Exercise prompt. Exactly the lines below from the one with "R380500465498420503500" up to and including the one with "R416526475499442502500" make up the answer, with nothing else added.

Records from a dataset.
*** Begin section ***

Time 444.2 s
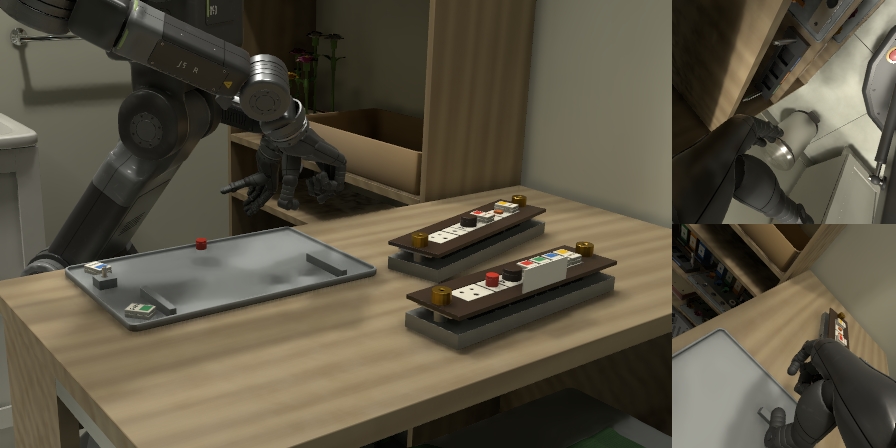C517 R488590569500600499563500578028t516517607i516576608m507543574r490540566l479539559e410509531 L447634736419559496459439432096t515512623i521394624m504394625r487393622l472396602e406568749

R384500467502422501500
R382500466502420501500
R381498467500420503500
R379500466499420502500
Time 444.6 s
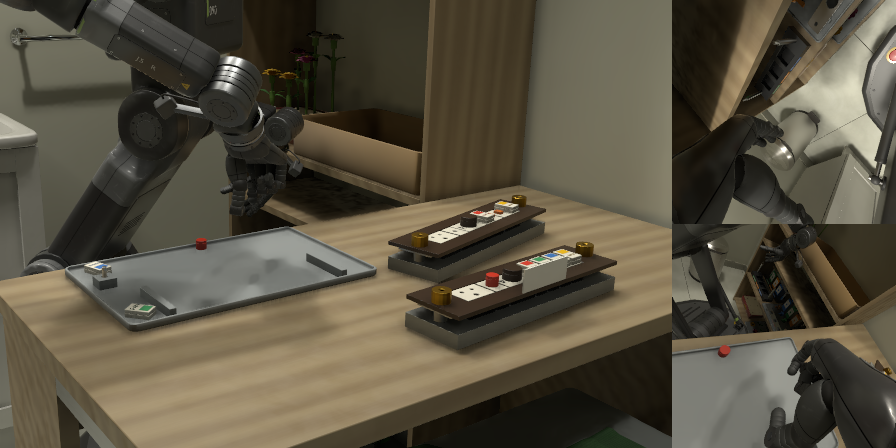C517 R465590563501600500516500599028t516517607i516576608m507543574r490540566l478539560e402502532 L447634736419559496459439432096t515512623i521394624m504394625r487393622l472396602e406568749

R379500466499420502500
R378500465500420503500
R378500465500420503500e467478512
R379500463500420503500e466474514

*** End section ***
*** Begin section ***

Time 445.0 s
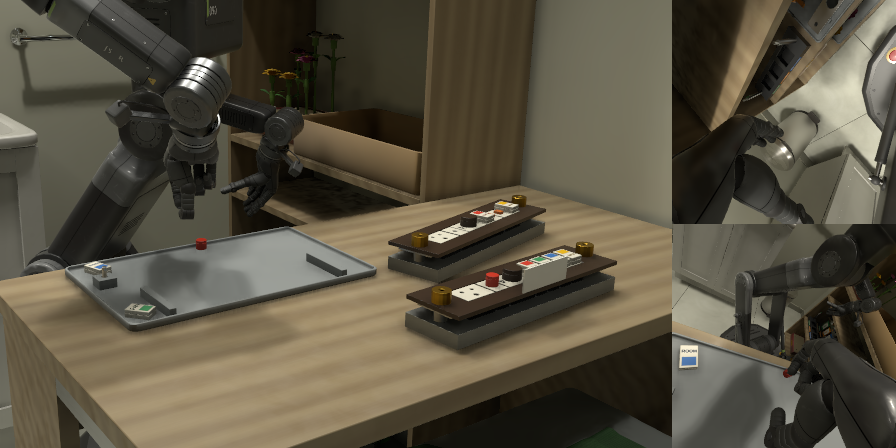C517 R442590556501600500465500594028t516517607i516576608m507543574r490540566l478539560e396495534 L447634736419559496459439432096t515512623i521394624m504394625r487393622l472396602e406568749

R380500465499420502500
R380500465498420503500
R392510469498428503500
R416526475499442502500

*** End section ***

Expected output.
R380500465498420503500
R392510469498428503500
R416526475499442502500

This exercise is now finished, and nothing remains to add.